Equal parts of misery, confusion with just a dash of stupidity
Jesus is hanging from the cross. His apostles sitting below him. Jesus begins to mumble something, one of the apostles jumps to his feet:
Apostle: Jesus?! What is it?!
Jesus: Mmmmbdsm…..
The apostle grabs a ladder, climbs up to get closer to Jesus.
Apostle: Jesus, what is it? What are you saying?
Jesus: I can see your house from here.
A friend of mine told me this joke. Before telling me the joke, he assured me it was a GREAT joke. So funny, it brought tears to the eyes of those he told.
LAME
Over the weekend I took the kids to the Zoo for a picnic. Nothing like smelling fresh animal feces and eating a hearty lunch. Jake and Shelby were both pretty good. No arguing, hitting, or pushing, it was pretty great, really. We took a short train ride through one of the exhibits.

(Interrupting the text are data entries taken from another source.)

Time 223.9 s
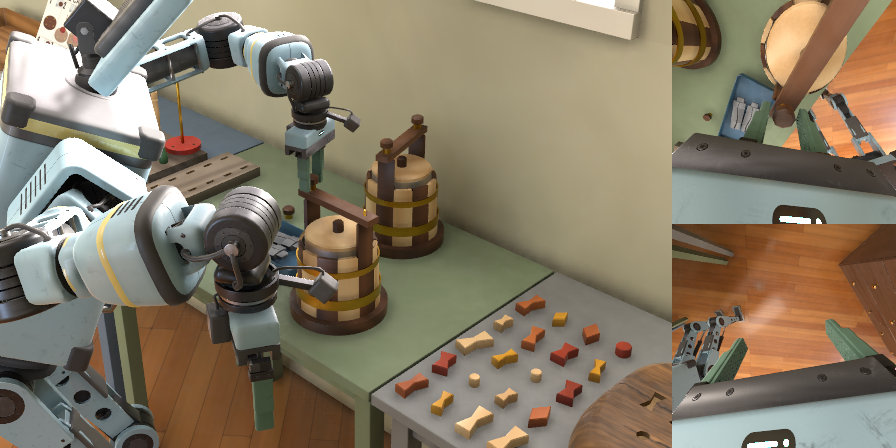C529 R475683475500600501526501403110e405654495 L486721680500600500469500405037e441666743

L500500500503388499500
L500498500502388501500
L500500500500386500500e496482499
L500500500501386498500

Afterwards I took the kids to get their faces painted. Jake was deadset on being painted to look like a tiger. Shelby was willing to be painted to look like anything someone recommended, which ended up being a butterfly. While Jake was having his face painted, he told the painter that his favorite animals are tigers and bears because they are his best friends. Who knew?
Each time someone commented on Jake’s face, he would growl at them. Adults, kids, grandparents, didn’t matter. We walked down briefly to check out the elephants before they head to Tulsa to get laid, uh, bred. Shelby then told me it was time to go home, which meant she was tired and needed to crash. SWEET!
Both kids fell asleep on the way home. I put each one in their beds. Jake never opened an eye. Shelby woke up and demanded her face be washed. About an hour later, Jake came stumbling into the living room and hung out with me for a bit. He stood up and looked in the mirror to observe his tiger face. He made a few faces, growled and then said, “Mommy, can you wash this? It’s too scary.”




I have some tigers for friends too. Nothing wrong with that.